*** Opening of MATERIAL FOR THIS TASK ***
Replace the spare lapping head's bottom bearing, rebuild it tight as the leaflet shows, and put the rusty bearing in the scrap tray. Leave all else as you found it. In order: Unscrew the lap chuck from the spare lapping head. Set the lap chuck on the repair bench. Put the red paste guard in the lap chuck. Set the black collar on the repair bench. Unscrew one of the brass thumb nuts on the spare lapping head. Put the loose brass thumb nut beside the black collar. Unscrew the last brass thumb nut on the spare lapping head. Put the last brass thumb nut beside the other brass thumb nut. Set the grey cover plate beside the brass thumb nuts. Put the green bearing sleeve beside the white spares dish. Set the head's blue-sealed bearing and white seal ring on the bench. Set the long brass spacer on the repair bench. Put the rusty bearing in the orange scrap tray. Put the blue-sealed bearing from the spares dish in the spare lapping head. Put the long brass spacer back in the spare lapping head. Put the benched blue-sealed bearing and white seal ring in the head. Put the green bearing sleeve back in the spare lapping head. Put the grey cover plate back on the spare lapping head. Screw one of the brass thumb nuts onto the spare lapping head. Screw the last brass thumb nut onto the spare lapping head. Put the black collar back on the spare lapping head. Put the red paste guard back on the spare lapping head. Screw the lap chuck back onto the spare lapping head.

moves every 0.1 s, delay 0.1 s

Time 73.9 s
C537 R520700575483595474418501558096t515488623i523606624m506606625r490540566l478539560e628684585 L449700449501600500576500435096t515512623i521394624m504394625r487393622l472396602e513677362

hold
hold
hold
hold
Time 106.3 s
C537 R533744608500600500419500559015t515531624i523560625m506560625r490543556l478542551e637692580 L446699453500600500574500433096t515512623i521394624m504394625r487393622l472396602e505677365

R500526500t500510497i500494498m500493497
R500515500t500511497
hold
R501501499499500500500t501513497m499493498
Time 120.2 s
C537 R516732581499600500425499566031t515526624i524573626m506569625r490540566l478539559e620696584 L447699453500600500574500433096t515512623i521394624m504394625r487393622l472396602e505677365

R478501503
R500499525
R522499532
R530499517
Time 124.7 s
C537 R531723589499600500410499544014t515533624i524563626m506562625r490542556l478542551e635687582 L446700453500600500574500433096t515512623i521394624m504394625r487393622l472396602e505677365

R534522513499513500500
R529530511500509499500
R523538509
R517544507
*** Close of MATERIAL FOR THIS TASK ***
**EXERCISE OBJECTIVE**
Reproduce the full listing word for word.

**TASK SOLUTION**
Replace the spare lapping head's bottom bearing, rebuild it tight as the leaflet shows, and put the rusty bearing in the scrap tray. Leave all else as you found it. In order: Unscrew the lap chuck from the spare lapping head. Set the lap chuck on the repair bench. Put the red paste guard in the lap chuck. Set the black collar on the repair bench. Unscrew one of the brass thumb nuts on the spare lapping head. Put the loose brass thumb nut beside the black collar. Unscrew the last brass thumb nut on the spare lapping head. Put the last brass thumb nut beside the other brass thumb nut. Set the grey cover plate beside the brass thumb nuts. Put the green bearing sleeve beside the white spares dish. Set the head's blue-sealed bearing and white seal ring on the bench. Set the long brass spacer on the repair bench. Put the rusty bearing in the orange scrap tray. Put the blue-sealed bearing from the spares dish in the spare lapping head. Put the long brass spacer back in the spare lapping head. Put the benched blue-sealed bearing and white seal ring in the head. Put the green bearing sleeve back in the spare lapping head. Put the grey cover plate back on the spare lapping head. Screw one of the brass thumb nuts onto the spare lapping head. Screw the last brass thumb nut onto the spare lapping head. Put the black collar back on the spare lapping head. Put the red paste guard back on the spare lapping head. Screw the lap chuck back onto the spare lapping head.

moves every 0.1 s, delay 0.1 s

Time 73.9 s
C537 R520700575483595474418501558096t515488623i523606624m506606625r490540566l478539560e628684585 L449700449501600500576500435096t515512623i521394624m504394625r487393622l472396602e513677362

hold
hold
hold
hold
Time 106.3 s
C537 R533744608500600500419500559015t515531624i523560625m506560625r490543556l478542551e637692580 L446699453500600500574500433096t515512623i521394624m504394625r487393622l472396602e505677365

R500526500t500510497i500494498m500493497
R500515500t500511497
hold
R501501499499500500500t501513497m499493498
Time 120.2 s
C537 R516732581499600500425499566031t515526624i524573626m506569625r490540566l478539559e620696584 L447699453500600500574500433096t515512623i521394624m504394625r487393622l472396602e505677365

R478501503
R500499525
R522499532
R530499517
Time 124.7 s
C537 R531723589499600500410499544014t515533624i524563626m506562625r490542556l478542551e635687582 L446700453500600500574500433096t515512623i521394624m504394625r487393622l472396602e505677365

R534522513499513500500
R529530511500509499500
R523538509
R517544507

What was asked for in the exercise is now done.